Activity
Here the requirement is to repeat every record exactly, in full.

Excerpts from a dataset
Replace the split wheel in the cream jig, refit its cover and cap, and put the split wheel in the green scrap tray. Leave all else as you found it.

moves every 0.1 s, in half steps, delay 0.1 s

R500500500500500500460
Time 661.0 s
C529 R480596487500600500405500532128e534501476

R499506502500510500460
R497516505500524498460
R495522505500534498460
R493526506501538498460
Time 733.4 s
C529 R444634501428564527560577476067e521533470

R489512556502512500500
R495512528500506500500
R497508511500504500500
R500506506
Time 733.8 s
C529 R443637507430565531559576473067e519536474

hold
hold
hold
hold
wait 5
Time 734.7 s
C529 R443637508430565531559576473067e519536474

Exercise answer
Replace the split wheel in the cream jig, refit its cover and cap, and put the split wheel in the green scrap tray. Leave all else as you found it.

moves every 0.1 s, in half steps, delay 0.1 s

R500500500500500500460
Time 661.0 s
C529 R480596487500600500405500532128e534501476

R499506502500510500460
R497516505500524498460
R495522505500534498460
R493526506501538498460
Time 733.4 s
C529 R444634501428564527560577476067e521533470

R489512556502512500500
R495512528500506500500
R497508511500504500500
R500506506
Time 733.8 s
C529 R443637507430565531559576473067e519536474

hold
hold
hold
hold
wait 5
Time 734.7 s
C529 R443637508430565531559576473067e519536474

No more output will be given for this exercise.